Re: transient counterflow flames

[Ray Speth]

Dirk,

You are correct, Cantera's 1D solver only solves the steady-state problem. 

As it happens, I have written a program, Ember, for simulating time-dependent 1D flames. I recently made it available under an open source (MIT) license. You can download the source code from Github:

    https://github.com/speth/ember

And view the documentation here:

    http://speth.github.io/ember-doc/sphinx/html/index.html

The program solves a variety of 1D flame configurations: strained or unstrained, premixed or diffusion, planar or curved (tubular). It is built on top of Cantera, and uses Cantera to do all the low-level kinetics and thermodynamics bookkeeping. The solver itself is quite robust;  In my experience, it is able to find solutions to many problems where Cantera's solver does not converge. The main reason I haven't publicized it before is because it doesn't currently have a lot of good examples to get users started, though there are a few included that I think you could adapt to the problem you're interested in.
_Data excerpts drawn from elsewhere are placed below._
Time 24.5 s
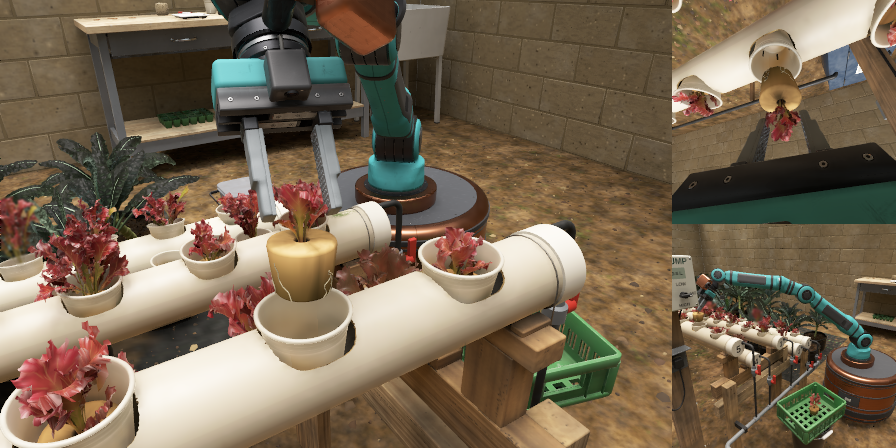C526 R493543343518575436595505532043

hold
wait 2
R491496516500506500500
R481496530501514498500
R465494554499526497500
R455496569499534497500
Please let me know if you find Ember to be useful.

Regards,

Ray

On Monday, May 20, 2013 6:03:48 PM UTC-4, dirk.g...@googlemail.com wrote:

Hi,
I would like to compute the ignition process of fuel versus heated air. 

Is it possible to do this with Cantera by observing the transient ignition processes within the counterflow flame ?
I.e. the changes in composition and temperature during the ignition process.
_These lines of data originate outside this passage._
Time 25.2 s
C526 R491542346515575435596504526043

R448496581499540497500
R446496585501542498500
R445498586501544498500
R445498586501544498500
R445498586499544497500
I did not find any example for that on the web and fear that it may not be possible to do this with Cantera.

Dirk

[Ray Speth]

Hi Dirk,

(1) It should be possible to simulate this configuration, except that as you note there's no way to currently define the composition of the hot gas directly. I'll look into adding a way of specifying this information; it shouldn't be too difficult.

(2) Ember can include the Soret diffusion fluxes using the thermal diffusion coefficients computed from the Multicomponent model. However, the fluxes due to concentration gradients are currently always computed using the mixture-averaged properties, since in this case the problem becomes independent for each species. In principle, the full multicomponent equations could be solved, but I think this would come at a significant performance penalty, and would take a fair bit of work to implement.
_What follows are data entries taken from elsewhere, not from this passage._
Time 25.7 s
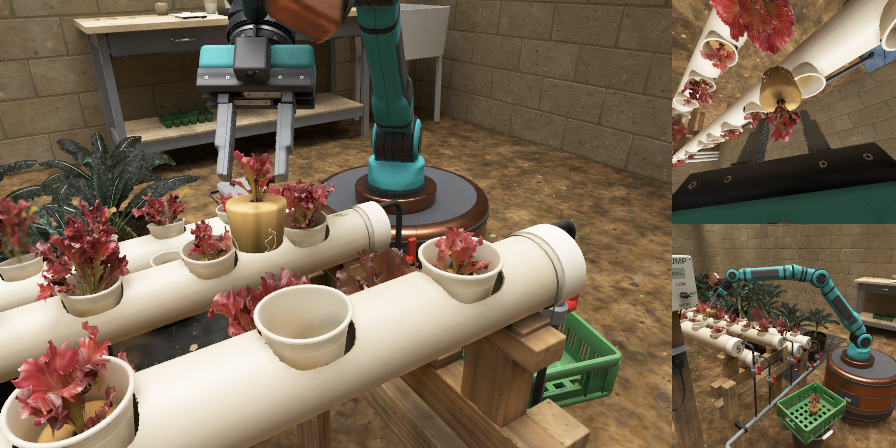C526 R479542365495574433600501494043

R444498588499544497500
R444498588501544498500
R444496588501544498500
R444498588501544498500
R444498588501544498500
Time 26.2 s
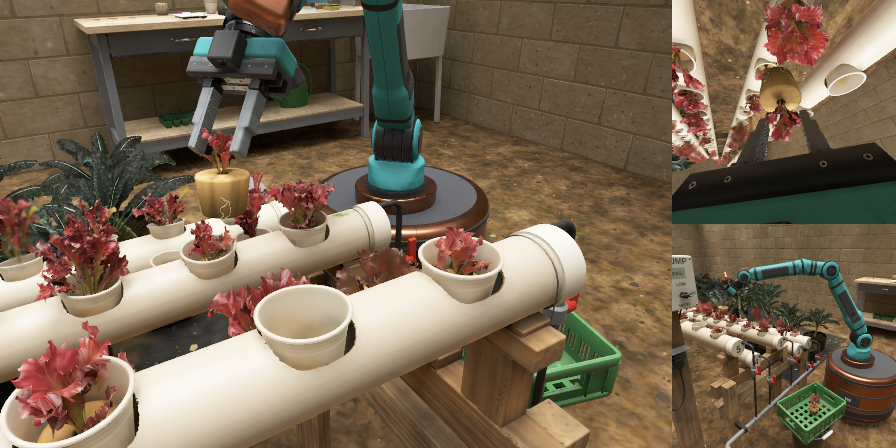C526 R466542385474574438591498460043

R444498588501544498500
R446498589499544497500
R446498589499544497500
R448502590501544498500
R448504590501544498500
(3) The strain rate in Ember is the strain rate in the unburned mixture. If you want to think of the strained flame in terms of the typical experimental realization, Ember's model is effectively the limiting case where the separation between the jets approaches infinity. I'm not sure how to apply the definition of the "global strain rate" in this case.

Regards,

Ray

On Saturday, June 1, 2013 5:36:39 AM UTC-4, dirk.g...@googlemail.com wrote:

Ray,

I was looking over the examples (looks like I might give it a try soon).

Three questions:
1.) Is it possible it possible to run a case with cold prexmixed fuel versus hot products (autoignition) ? I did not find an example showing a way to define hot products.

2.) Is there a way to switch between the transport models ? (mixture averaged, multicomponent, multicomponent+soret) . We see in our data for the steady cases that the multicomponent+soret settings match the experiments best

3.) The strain rate settings: is it the global srain rate which is used here (Sehadri/Williams for example) or the strain rate in front of the thermal layer. Sorry for this last question, my background is on the experimental side.

Greetings,
Dirk

 

On Wednesday, May 22, 2013 2:38:41 PM UTC+2, dirk.g...@googlemail.com wrote:

Ray,

this sounds very interesting. I will see if I can find a student to run some tests with that. Too time consuming for me during the term, but cetrainly worth to spent some time in during the term break.

Dirk